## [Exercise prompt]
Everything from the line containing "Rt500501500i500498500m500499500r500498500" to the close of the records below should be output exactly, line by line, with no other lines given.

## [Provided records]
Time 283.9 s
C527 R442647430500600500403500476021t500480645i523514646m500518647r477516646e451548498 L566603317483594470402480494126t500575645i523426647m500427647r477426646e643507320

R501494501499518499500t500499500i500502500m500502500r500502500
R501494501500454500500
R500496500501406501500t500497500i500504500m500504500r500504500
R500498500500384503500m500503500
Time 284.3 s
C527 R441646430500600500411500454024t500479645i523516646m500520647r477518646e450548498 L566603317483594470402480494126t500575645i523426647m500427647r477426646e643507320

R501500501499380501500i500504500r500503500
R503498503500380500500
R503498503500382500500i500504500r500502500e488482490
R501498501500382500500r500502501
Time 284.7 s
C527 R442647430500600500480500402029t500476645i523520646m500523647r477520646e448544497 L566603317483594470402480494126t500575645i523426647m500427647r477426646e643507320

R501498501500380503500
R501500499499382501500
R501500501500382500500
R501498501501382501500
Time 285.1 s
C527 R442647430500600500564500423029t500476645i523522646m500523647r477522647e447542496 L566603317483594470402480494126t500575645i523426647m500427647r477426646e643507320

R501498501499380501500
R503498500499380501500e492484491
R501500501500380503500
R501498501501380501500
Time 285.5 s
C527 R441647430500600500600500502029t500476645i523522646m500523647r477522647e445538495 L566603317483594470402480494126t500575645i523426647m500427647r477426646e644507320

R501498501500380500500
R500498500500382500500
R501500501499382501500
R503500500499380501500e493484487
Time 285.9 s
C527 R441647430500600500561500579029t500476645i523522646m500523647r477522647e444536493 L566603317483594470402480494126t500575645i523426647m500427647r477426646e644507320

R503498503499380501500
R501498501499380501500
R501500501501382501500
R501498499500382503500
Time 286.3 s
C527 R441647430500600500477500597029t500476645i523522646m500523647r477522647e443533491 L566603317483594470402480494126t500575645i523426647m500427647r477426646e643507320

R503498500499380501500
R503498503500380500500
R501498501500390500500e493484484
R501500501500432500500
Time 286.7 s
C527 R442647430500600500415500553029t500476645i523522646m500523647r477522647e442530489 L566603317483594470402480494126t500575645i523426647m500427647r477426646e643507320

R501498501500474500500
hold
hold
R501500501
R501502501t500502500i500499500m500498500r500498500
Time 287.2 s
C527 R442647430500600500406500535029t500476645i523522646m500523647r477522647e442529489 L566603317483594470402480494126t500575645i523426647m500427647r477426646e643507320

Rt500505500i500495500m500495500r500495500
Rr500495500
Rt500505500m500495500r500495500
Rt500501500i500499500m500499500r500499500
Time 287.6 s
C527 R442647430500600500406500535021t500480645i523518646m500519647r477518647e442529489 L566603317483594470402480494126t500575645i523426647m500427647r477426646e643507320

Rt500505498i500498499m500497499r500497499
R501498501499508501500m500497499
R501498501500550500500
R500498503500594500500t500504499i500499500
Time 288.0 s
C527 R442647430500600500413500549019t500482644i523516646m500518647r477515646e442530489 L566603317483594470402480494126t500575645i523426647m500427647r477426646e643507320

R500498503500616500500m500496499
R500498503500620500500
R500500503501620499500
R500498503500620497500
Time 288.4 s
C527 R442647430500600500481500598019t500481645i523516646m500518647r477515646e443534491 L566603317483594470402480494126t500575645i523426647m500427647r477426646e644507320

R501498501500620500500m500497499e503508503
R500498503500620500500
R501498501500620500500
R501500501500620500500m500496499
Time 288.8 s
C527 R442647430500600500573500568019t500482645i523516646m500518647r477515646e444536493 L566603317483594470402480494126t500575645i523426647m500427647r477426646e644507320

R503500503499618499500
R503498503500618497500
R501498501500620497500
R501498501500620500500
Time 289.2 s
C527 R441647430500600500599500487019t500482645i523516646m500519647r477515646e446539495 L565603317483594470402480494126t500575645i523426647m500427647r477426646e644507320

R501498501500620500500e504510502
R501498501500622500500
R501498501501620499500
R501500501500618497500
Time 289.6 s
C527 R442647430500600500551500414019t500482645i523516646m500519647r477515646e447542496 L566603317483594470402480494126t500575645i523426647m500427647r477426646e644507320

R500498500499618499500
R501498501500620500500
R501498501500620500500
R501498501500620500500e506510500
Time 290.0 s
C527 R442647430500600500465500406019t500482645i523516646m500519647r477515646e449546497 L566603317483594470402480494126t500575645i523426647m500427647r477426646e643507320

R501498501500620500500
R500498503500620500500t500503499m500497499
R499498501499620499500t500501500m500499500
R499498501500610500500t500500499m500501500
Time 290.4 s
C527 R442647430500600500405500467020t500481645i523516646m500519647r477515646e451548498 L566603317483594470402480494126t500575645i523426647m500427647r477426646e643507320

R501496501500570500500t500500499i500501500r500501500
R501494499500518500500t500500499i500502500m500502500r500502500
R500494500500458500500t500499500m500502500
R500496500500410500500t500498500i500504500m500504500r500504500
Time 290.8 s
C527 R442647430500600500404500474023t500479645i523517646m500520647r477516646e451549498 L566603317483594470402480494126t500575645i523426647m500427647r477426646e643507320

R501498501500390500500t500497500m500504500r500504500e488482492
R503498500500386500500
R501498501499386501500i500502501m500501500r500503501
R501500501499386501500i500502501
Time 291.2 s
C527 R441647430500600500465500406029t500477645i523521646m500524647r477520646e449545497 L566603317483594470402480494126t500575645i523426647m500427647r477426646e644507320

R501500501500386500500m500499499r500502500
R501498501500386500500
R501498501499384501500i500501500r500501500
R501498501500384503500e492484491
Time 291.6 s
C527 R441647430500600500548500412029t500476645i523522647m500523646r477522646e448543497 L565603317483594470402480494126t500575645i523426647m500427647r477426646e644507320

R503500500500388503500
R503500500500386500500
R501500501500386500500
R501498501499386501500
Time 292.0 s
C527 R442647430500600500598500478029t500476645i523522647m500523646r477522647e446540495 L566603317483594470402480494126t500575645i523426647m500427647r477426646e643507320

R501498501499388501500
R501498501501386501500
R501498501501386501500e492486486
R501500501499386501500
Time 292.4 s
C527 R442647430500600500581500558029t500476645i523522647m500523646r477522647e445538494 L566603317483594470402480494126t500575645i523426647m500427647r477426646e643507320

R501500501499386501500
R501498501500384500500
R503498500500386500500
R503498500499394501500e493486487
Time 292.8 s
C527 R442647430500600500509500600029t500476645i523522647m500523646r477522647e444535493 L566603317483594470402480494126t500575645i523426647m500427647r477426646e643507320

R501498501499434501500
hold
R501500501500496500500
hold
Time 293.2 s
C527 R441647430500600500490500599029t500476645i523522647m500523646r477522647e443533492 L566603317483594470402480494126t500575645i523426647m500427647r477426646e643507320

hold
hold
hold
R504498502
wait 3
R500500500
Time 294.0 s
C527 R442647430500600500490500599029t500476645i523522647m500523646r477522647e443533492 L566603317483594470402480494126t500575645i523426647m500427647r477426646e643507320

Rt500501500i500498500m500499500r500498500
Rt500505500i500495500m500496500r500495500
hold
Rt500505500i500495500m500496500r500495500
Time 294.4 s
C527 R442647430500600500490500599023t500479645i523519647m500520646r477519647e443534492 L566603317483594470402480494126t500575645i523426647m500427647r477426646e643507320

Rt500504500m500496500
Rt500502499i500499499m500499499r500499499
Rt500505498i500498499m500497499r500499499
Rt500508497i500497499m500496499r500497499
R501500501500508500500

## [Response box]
Rt500501500i500498500m500499500r500498500
Rt500505500i500495500m500496500r500495500
hold
Rt500505500i500495500m500496500r500495500
Time 294.4 s
C527 R442647430500600500490500599023t500479645i523519647m500520646r477519647e443534492 L566603317483594470402480494126t500575645i523426647m500427647r477426646e643507320

Rt500504500m500496500
Rt500502499i500499499m500499499r500499499
Rt500505498i500498499m500497499r500499499
Rt500508497i500497499m500496499r500497499
R501500501500508500500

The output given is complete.